“É
essa rua?”, perguntei ao motorista.
Duas
décadas atrás era uma das ruas mais bucólicas da zona oeste.
Observei o que restava do casario baixo, um e outro sobrado
sobrevivente, e notei, sem surpresa, a ausência de árvores. Um
parque próximo à marginal do rio Pinheiros é um oásis no bairro
barulhento.
Aquela
rua não estava no meu itinerário, nem era o meu destino. Nosso
itinerário mudou quando o motorista começou a contar sua história.
Uma história de um brasileiro que atravessou o oceano atrás de
emprego, de grana, de uma vida melhor.
Abrantes
teve tudo isso quando chegou à Califórnia. Primeiro ele trabalhou
como jornaleiro: acordava às cinco da manhã e deixava pilhas de
jornal em dezenas de lugares, mas esse emprego dava pouco dinheiro.
Morava num bairro latino de Compton, subúrbio paupérrimo de Los
Angeles.
“Em
Compton tem gente de toda parte, até da Ásia”, ele disse. “A
violência lá é brasileira, gangues mexicanas pra dar com pau. Os
caras só andam armados, são loucos por armas, nunca vi tanta arma.
Mas quando eles sabem que você é brasileiro e não quer encrenca, a
coisa fica mais fácil.”
Abrantes
conheceu um mexicano, entregador de pizza, e se apresentou ao gerente
da pizzaria.
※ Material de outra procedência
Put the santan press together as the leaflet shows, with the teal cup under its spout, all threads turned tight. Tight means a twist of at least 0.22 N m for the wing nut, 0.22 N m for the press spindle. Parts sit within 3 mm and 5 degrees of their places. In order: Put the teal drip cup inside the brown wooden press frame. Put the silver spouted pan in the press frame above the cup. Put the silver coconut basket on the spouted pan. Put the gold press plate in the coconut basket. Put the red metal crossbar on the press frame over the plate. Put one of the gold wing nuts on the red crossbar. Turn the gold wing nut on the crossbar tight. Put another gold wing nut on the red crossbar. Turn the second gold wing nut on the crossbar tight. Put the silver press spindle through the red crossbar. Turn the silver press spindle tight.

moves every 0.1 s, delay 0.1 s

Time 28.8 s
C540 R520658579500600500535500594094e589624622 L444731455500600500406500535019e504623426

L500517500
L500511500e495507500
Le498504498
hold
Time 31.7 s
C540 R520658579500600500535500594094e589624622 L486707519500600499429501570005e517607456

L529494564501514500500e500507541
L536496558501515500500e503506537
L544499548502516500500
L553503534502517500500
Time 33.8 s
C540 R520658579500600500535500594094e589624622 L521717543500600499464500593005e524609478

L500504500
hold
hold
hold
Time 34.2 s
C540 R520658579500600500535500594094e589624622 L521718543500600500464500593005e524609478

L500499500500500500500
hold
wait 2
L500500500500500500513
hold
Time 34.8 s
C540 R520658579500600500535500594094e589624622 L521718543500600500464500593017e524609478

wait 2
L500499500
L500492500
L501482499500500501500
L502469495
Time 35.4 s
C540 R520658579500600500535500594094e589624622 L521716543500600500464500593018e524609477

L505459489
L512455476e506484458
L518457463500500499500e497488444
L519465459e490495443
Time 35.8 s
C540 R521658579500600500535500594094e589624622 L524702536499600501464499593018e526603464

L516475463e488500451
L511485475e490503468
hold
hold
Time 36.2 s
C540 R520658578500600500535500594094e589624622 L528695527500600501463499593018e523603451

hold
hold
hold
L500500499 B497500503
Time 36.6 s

Disse que na América o destino de brasileiros pobres é
ser entregador de pizza. Ele ganhava em cinco dias o que ganharia em
um mês de trabalho no Brasil. Mas ralava dia e noite, só descansava
uma segunda-feira por mês. Um ano depois, a namorada viajou para
Compton.
“Não
aguentou três semanas”, ele disse. “Voltou para São Paulo com
os quatro mil dólares que eu tinha economizado. Disse pra ela: ‘Dá
a metade pra minha mãe’. Me deixou sozinho na batalha, e eu morria
de saudade dela e da velha. Quando tirei uma semana de férias, fui a
Las Vegas, fiquei num hotel barato, uns trinta dólares a diária.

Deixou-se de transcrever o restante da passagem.